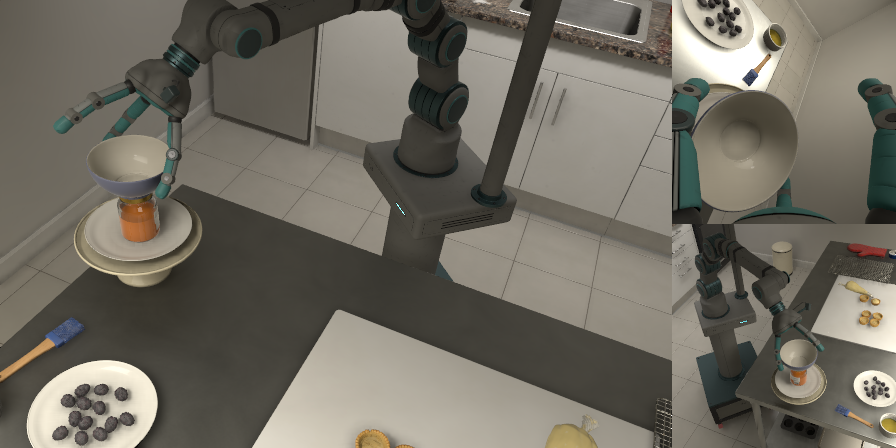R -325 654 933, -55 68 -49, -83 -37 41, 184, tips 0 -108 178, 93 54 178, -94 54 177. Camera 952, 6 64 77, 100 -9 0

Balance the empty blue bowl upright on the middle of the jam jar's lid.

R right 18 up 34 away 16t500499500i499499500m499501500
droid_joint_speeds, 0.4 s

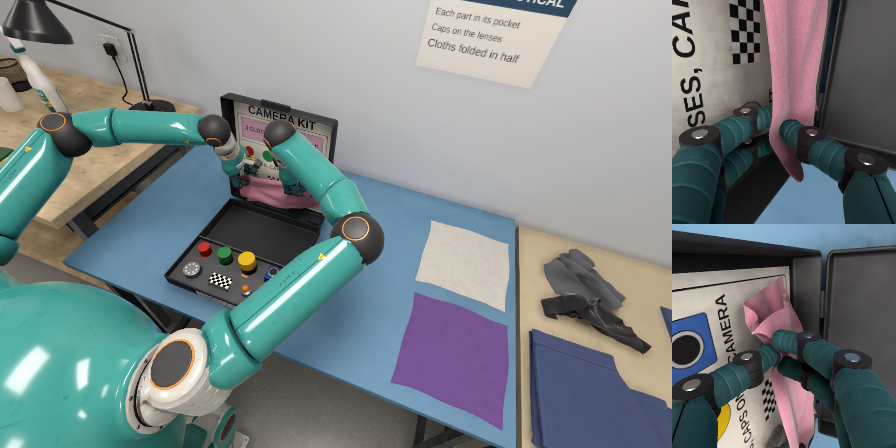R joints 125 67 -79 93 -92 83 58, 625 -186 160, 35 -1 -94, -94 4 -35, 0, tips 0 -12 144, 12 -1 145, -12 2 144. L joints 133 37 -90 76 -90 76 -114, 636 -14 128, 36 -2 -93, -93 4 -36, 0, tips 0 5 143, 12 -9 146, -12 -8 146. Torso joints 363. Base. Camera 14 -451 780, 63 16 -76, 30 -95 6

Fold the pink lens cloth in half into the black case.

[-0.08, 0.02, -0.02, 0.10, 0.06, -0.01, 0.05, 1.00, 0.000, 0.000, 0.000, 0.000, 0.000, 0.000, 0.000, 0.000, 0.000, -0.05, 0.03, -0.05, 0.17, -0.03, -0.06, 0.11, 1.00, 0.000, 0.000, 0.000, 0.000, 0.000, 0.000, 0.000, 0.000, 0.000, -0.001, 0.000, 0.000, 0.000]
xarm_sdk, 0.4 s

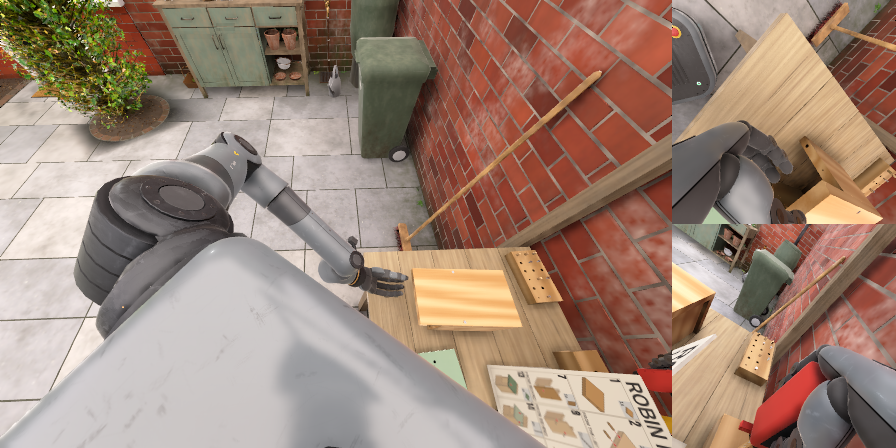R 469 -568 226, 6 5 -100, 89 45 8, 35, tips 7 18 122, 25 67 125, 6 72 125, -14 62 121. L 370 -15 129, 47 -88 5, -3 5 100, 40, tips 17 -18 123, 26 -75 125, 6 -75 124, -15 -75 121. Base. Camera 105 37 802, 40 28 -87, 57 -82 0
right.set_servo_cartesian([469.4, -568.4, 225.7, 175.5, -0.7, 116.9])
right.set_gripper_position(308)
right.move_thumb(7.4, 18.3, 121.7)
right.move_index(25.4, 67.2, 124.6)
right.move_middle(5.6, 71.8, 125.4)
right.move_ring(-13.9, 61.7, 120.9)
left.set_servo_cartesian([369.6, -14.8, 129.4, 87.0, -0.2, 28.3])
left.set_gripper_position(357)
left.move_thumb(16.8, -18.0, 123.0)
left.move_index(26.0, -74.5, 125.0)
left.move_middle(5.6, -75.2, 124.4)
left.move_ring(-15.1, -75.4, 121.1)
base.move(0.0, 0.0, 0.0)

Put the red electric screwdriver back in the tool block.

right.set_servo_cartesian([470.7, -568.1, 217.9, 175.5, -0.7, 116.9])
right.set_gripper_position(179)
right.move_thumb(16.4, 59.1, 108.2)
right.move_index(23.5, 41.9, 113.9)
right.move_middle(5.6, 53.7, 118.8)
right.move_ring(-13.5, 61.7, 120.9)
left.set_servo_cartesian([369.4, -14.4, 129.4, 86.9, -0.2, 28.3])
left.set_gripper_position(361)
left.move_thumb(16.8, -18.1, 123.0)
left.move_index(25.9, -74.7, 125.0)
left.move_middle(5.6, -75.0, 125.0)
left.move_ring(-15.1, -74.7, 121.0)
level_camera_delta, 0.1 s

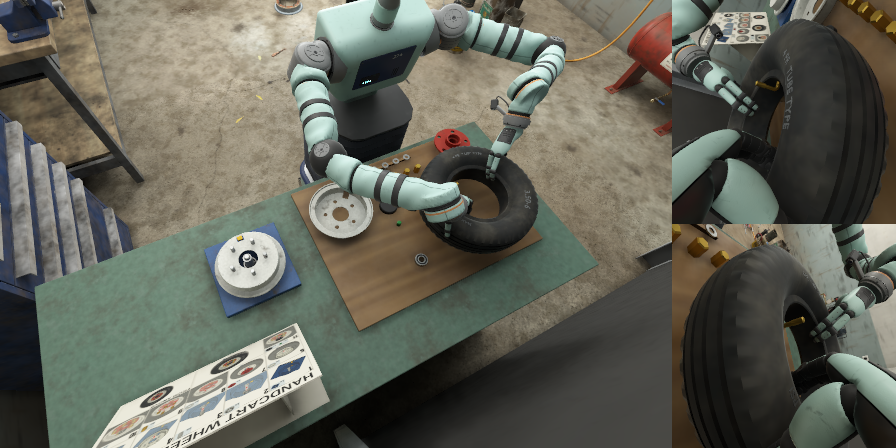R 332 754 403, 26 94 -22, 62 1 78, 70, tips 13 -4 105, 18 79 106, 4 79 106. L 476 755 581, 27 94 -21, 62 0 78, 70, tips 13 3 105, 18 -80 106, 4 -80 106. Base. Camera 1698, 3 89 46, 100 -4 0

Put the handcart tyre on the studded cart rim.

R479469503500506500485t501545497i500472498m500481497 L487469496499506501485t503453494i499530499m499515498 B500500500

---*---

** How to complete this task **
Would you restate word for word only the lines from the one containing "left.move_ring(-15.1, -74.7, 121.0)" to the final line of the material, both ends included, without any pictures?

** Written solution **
left.move_ring(-15.1, -74.7, 121.0)
level_camera_delta, 0.1 s

R 332 754 403, 26 94 -22, 62 1 78, 70, tips 13 -4 105, 18 79 106, 4 79 106. L 476 755 581, 27 94 -21, 62 0 78, 70, tips 13 3 105, 18 -80 106, 4 -80 106. Base. Camera 1698, 3 89 46, 100 -4 0

Put the handcart tyre on the studded cart rim.

R479469503500506500485t501545497i500472498m500481497 L487469496499506501485t503453494i499530499m499515498 B500500500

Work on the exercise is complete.